Ground-source heat pumps are installed underground and use the constant 50-degree subsurface temperature to cool air or water in the summer, and heat it in the winter — both of which reduce the cost of heating or cooling year-round.

The solar energy tax credit is now good through 2016. (See The Daily Green's Home Solar Panel Reviews: The Most Efficient and Best-Value Home Solar Panels.)

$500 Home Energy Tax Credits for Fuel Cells or Microturbines The tax incentive that had covered 30% of the cost of fuel cell or microturbine systems in homes, which lapsed in 2008, has been restored for 2009 and through 2016. It covers up to $500 per 0.5 kW of capacity.

$7,500 Energy Tax Credits for Plug-in Hybrid Cars The first 200,000 buyers of plug-in hybrid vehicles from each manufacturer now qualify for a $7,500 tax rebate.  A similar tax credit for hybrid vehicles had been capped at $3,500 before the bailout bill.

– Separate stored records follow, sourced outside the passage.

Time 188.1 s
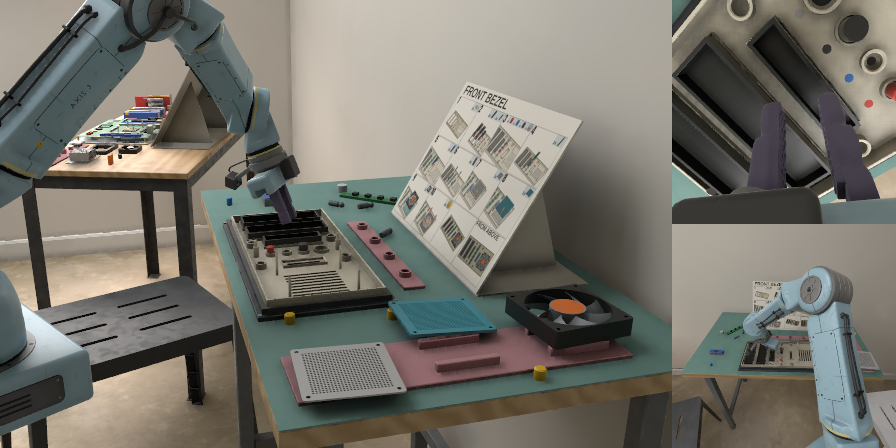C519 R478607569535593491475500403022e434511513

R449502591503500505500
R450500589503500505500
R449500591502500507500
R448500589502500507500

$2,500 for Plug-in Electric Motorcycles, or Low-Speed or Three-Wheeled Vehicles The economic stimulus bill established a 10% tax credit through 2011 with a cap of $2,500 for new electric plug-in motorcycles, and low-speed and three-wheeled vehicles. There's also a 10% tax rebate and a $4,000 cap for converting an existing vehicle to a plug-in.

$50,000 for Installing a Clean-Fuel Refueling System While few homeowners may be ready to take advantage, those who want to install a clean-fuel refueling system, like a natural-gas refueler or a charging system for a plug-in electric vehicle, can now qualify for up to $50,000 — up from $30,000 — if the system is installed in 2009 or 2010, thanks to the stimulus bill. Go with hydrogen and the credit increases to $200,000, and you have until 2014 to take advantage of it.

Wildcard: State Energy Tax Credits Keep your eyes out for new incentives from your state, since the bill also authorizes an $800 million government bond program that encourages states to create incentives for new and existing energy conservation and related programs. Some of that money is likely to be used toward state tax breaks and other incentives that will vary by location.

Among the incentives to watch for is up to $6,500 per qualifying home in the Weatherization Assistance Program. The Department of Energy's Office of Renewable Energy and Energy Efficiency, which provides grants to states and local governments that trickle down to individuals, had its budget increased nearly 10-fold.